Dunsany apparently read Nietzsche's philosophy while writing The Gods of Pegana, and if you read it with some attention you'll recognize that he actively worked Nietzsche's nihilistic philosophy into his god-mythology.

 Or well, if there are gods, is it then in fact nihilism?
Hah, sorry about that; it's my religious upbringing rearing its head once more.

Either way, it's important to note that this is Nietszsche's pre-determinism which has central stage here, as is evinced by the Dreams of A prophet short story. Time as fixed and cyclical, not: time as endlessly recurring but different in sequence.

Anyway, without further ado:


The Mythology

Our compressed mythology, which consists mainly of metaphor built on metaphor, goes as follows:

Before the beginning, before Time, before all, there were Fate and Chance.

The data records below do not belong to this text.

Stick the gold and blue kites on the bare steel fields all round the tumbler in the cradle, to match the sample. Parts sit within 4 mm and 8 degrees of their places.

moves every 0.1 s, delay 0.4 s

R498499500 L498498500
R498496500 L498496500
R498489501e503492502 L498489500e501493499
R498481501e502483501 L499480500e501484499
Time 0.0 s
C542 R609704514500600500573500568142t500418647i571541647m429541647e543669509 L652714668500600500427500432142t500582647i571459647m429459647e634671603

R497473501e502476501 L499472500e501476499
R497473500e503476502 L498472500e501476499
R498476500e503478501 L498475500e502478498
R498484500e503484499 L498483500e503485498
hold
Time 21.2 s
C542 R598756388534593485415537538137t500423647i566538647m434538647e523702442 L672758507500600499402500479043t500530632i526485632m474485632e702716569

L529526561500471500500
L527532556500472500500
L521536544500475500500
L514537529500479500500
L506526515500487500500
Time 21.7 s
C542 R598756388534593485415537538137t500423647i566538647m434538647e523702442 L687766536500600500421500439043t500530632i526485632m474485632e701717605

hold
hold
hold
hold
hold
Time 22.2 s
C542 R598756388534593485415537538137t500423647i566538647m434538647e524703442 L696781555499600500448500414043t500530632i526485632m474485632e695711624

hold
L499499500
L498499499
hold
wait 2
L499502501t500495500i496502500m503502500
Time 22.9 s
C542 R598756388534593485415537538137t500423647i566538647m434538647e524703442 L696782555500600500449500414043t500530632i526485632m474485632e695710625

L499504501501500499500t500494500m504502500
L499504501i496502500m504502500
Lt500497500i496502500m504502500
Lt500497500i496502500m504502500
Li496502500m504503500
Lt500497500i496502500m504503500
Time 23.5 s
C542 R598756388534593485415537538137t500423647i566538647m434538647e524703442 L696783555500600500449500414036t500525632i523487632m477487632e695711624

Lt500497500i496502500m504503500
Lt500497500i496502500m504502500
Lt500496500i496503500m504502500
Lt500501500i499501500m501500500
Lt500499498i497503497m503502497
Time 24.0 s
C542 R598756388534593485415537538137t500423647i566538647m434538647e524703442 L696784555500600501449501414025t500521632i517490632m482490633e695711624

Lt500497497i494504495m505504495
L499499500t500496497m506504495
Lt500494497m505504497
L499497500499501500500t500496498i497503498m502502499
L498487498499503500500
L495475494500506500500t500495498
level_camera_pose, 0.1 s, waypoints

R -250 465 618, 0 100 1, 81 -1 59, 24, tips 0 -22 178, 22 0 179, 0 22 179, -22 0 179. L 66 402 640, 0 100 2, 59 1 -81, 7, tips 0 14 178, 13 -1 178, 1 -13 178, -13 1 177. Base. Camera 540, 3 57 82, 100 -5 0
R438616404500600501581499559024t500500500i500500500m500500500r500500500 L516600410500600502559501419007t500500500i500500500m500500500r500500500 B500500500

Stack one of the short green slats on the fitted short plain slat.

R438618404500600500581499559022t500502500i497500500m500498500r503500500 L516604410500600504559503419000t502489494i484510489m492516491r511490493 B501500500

Until, of these two, one strode out of the mist and declared existence through the First, who is MANA-YOOD-SUSHAI.
It was He who was ordered to make the Gods, for that is what the game will be about. And then on this one's bidding MANA-YOOD-SUSHAI made the Gods. Alongside the Gods is created Skarl the Drummer, who lulls MANA-YOOD-SUSHAI asleep with his drumming.
And while their creator sleeps, the Gods, at first in silence, play games, and in the first they create the spheres that move in patterns or not at all, and it is in the second game that Beasts are created, and in the third Men, and it is with their creation that the Gods begin to speak.
  It is Kib, who is the first of the gods, and who is the bringer of Life itself, who created beasts and he also made mortal man.
  Second to him is Sish, the god of entropy who has Time as his hound, until the age when Time will remember Himself and will turn on his masters The Gods.
  Then there is Mung who is the third, the God of Death, who is ever relentless, and ever unmoved. Mung knows where the souls of those that died go.
  And there is Slid whose soul is in the Sea, and who is in all the waters.
  There is also Limpang-Tung, the god of youth and mindless mirth, who names himself lesser than the Gods, but who nonetheless is the painter of the sky and lord of the winds, the dweller in the mountains.
 There is also Yoharneth-Lahai, the sleep-giver, the one who brings peace through little dreams.
 There is also Roon, the never-still God of Going, who is the God of momentum and movement, and it is his spirit that stirs all things. For His opposite, Roon declared there to be 1000 sedentary house gods, who sit before the hearth and mind the things of home. These gods be lesser than men and serve them and the Gods. Once, some of them rebelled but the Gods proved greater.
 There is also Dorozhand, who is the gazer at the end, and the god of Destiny and the one who sets in motion all the moving things; He is the beginner, for a purpose of his own.
There is the God who was once the God of outright mirth, but who is now just Hoodrazai, the God silent and alone, ever since he overheard the sleep-whispers of MANA-YOOD-SUSHAI, and the secret meaning that they conveyed.
There is also a Thing, which doesn't howl, and which doesn't breathe and which is neither God nor beast. IT is called Trogool and IT sits on the rocks of the rim at the edge of the universe where IT turns, one by one, the pages of a great book. The pages are black and white, and days pass as they are turned. Trogool will turn these pages until IT will come to the final page whereon is written MAI DOON IZAHN, which means The End Forever, and all will come to an END.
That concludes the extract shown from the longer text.